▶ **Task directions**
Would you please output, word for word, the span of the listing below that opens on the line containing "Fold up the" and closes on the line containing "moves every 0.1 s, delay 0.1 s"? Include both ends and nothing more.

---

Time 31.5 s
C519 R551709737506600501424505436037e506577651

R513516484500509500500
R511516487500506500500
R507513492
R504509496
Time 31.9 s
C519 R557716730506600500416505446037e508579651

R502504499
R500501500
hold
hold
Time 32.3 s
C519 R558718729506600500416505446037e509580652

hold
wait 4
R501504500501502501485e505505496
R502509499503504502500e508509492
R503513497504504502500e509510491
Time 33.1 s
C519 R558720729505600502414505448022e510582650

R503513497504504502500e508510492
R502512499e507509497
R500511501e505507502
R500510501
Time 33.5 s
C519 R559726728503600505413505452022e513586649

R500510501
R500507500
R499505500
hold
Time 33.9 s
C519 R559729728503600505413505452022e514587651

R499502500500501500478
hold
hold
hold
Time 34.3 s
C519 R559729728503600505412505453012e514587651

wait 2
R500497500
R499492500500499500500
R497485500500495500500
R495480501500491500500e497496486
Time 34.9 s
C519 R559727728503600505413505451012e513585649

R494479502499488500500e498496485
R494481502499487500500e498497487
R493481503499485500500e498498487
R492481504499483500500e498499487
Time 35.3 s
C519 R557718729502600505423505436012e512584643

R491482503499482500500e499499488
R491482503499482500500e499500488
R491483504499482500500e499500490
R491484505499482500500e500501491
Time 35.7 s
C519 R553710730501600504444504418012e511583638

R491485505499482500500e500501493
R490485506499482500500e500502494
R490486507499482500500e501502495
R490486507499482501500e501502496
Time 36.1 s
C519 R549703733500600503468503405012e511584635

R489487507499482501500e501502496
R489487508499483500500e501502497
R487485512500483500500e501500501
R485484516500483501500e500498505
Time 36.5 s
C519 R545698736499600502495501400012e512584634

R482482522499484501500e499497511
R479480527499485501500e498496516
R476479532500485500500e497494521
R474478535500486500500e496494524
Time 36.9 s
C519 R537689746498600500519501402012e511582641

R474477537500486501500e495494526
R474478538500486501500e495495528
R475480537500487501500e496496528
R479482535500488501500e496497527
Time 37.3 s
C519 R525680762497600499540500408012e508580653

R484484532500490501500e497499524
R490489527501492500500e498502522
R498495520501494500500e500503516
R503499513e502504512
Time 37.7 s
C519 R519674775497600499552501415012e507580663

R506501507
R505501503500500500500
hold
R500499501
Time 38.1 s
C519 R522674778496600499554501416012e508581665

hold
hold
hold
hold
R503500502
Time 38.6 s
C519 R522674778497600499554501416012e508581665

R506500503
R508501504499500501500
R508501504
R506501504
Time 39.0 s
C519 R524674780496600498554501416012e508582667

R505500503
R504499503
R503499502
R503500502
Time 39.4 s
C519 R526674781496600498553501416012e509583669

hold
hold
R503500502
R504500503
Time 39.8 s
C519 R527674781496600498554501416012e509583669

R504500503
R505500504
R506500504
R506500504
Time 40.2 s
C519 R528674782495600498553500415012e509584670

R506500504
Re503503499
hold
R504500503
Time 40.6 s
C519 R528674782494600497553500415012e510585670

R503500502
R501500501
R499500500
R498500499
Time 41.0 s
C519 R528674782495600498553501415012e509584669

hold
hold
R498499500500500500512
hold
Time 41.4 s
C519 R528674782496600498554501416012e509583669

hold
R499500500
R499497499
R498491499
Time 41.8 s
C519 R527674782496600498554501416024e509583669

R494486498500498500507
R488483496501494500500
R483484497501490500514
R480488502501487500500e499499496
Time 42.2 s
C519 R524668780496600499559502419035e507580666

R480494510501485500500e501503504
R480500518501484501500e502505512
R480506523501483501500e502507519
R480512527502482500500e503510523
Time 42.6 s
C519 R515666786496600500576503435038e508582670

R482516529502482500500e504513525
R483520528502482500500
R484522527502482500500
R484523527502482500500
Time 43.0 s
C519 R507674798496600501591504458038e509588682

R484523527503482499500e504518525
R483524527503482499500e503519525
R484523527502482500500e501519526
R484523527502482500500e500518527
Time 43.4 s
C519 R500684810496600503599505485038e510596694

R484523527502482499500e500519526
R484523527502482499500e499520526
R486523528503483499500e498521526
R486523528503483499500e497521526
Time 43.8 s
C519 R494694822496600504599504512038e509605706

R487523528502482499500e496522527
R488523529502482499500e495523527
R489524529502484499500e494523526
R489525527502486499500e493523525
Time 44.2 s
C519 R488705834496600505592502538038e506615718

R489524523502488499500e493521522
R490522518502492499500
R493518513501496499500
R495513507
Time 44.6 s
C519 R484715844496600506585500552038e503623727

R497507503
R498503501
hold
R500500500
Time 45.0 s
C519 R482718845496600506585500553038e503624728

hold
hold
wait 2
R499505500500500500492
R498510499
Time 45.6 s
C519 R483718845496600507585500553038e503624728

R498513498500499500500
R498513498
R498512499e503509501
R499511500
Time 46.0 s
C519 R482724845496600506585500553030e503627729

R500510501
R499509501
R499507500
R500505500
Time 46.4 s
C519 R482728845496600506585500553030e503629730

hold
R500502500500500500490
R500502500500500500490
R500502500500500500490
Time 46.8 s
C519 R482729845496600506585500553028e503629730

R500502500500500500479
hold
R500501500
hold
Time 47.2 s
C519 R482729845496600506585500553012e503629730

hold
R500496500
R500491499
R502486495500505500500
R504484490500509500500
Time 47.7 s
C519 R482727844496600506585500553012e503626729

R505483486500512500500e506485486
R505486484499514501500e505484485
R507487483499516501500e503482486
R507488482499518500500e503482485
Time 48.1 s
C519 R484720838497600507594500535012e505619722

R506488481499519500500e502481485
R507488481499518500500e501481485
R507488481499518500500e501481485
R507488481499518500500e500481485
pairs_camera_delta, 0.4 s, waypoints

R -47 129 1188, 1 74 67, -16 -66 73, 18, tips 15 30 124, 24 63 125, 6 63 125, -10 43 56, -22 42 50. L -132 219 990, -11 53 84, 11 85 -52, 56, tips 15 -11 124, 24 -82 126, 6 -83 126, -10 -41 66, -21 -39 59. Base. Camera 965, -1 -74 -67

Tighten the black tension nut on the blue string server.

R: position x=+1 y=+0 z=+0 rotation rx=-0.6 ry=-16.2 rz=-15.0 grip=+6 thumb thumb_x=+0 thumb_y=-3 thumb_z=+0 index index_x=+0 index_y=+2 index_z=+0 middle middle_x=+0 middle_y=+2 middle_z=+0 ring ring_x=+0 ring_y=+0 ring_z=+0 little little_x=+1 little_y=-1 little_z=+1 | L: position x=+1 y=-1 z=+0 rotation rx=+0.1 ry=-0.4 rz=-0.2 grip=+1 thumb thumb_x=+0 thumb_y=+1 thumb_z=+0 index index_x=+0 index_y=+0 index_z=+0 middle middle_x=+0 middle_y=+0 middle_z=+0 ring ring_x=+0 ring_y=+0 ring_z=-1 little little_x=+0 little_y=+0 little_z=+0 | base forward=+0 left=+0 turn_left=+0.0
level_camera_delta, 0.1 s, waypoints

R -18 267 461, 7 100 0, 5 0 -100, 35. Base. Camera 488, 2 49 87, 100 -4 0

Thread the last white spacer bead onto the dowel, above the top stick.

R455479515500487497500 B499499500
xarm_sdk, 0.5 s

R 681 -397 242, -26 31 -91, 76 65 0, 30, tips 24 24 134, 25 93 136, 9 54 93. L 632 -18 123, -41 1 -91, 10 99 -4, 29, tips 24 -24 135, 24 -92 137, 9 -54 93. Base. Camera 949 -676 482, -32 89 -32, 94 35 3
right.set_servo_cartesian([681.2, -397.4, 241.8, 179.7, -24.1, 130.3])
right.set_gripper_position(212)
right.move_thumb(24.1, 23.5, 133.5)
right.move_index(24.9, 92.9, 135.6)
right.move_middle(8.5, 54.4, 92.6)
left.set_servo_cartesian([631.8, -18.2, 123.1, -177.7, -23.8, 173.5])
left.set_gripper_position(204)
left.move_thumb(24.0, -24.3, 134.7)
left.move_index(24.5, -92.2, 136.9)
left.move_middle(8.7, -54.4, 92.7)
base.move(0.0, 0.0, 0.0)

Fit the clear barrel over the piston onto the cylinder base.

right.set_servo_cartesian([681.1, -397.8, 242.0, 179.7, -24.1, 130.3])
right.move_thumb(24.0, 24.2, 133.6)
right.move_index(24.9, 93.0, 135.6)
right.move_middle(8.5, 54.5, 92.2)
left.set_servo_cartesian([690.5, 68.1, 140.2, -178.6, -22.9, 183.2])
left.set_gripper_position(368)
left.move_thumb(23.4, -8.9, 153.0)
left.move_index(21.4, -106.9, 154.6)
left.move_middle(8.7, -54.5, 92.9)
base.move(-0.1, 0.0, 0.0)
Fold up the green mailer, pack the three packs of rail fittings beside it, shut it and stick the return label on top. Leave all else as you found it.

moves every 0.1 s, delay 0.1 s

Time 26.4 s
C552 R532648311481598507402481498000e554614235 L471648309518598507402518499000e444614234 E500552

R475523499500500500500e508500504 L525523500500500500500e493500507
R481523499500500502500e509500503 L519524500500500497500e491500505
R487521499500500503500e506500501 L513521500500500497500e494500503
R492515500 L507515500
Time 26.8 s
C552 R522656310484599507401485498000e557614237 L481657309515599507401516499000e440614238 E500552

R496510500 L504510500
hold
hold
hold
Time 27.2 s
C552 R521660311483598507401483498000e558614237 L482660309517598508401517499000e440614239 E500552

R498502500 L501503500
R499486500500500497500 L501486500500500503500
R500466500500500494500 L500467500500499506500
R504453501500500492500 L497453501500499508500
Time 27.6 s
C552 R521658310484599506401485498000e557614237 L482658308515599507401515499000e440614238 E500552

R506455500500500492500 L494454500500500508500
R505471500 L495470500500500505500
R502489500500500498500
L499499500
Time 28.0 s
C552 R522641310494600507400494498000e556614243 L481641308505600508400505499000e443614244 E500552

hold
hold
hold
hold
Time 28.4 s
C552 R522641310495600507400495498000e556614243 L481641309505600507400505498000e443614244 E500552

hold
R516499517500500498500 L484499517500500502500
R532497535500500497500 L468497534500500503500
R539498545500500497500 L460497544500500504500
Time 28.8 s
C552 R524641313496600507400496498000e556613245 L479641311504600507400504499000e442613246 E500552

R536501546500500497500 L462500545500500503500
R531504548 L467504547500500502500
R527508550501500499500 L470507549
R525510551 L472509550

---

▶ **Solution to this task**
Fold up the green mailer, pack the three packs of rail fittings beside it, shut it and stick the return label on top. Leave all else as you found it.

moves every 0.1 s, delay 0.1 s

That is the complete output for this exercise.